Wednesday, December 11, 2013

Reader Advice Day: Orthorexia Concerns for a Nutritarian


I received an e-mail last week that I really need to share with you, so here goes:

"Hello,

I wanted to let you know how much I love your blog and your photos!!

Here is my issue.........I suffer from major OCD/food anxiety. Since eating this way, 7 years ago, I have become so OCD about food. I think of nothing else. I have anxiety around food that I have never had before reading all of these plant based books. I obsess over salt, sugar, and oils. I want them then I don't, I want them, then I don't. Dr. Fuhrman especially makes me incredibly anxious. Have you ever heard of this or do you experience this?

Just as a side note, I am not over weight, I am only 110 lbs and 5'2, so that is not my issue. I eat this way because I have horrible skin and it keeps my skin decent, not perfect, but decent.

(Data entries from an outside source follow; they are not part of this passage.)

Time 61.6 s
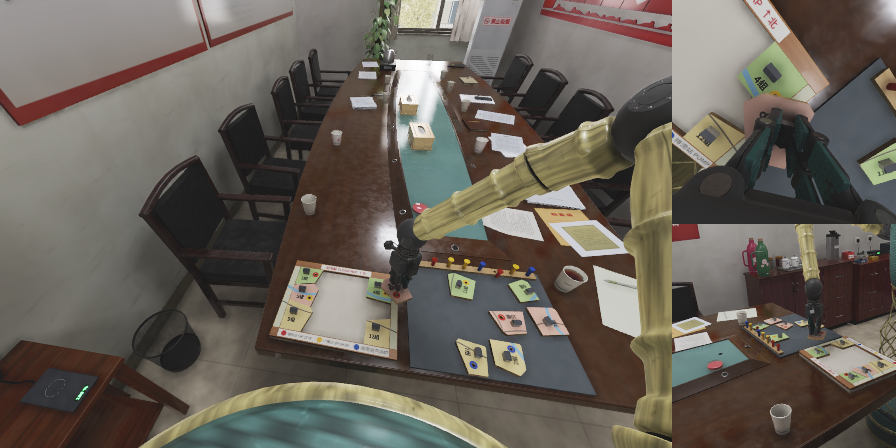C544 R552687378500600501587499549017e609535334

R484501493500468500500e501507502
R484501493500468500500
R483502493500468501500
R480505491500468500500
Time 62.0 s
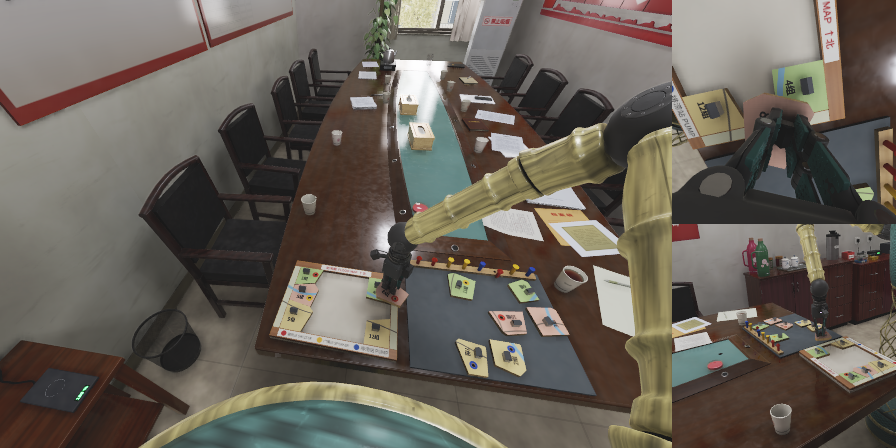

It gets so exhausting to be like this that some weeks I give up and just eat junk food vegan and then the next week I go back to strict nutritarian then I go to a more starch based diet, it is one big cycle of obsession. Any tips, thoughts, books, advice? You seem very balanced and I love that about your blog.

Thanks for everything!

P.S. Plus I am trying to feed a two year old and my husband is not on board with this way of eating so it is a constant battle, it adds to my anxiety. Sometimes I just wish I have never read all of this information. Ha!

Annie"

In case this is the first that you have heard of the term "Orthorexia," please take the time to read the Wikipedia definition here.

I'm going to propose that real Orthorexia is probably somewhat rare, but I really have no idea. What is probably more prevalent amongst readers of Healthy Girl's Kitchen is not full blown Orthorexia, but varied experiences with anxiety over food choices, either now or in their past.

I can only tell you what my experience has been, as I am not a professional.

I have obsessed about food since I can remember. My earliest obsessive food memories are from when I was about four years old. You can read my story here. I am no stranger to this disorder. I remember when I was about twenty years old realizing that I woke up thinking about food and I went to bed thinking about food. What I was going to eat and when I was going to eat it was a major preoccupation for me for years.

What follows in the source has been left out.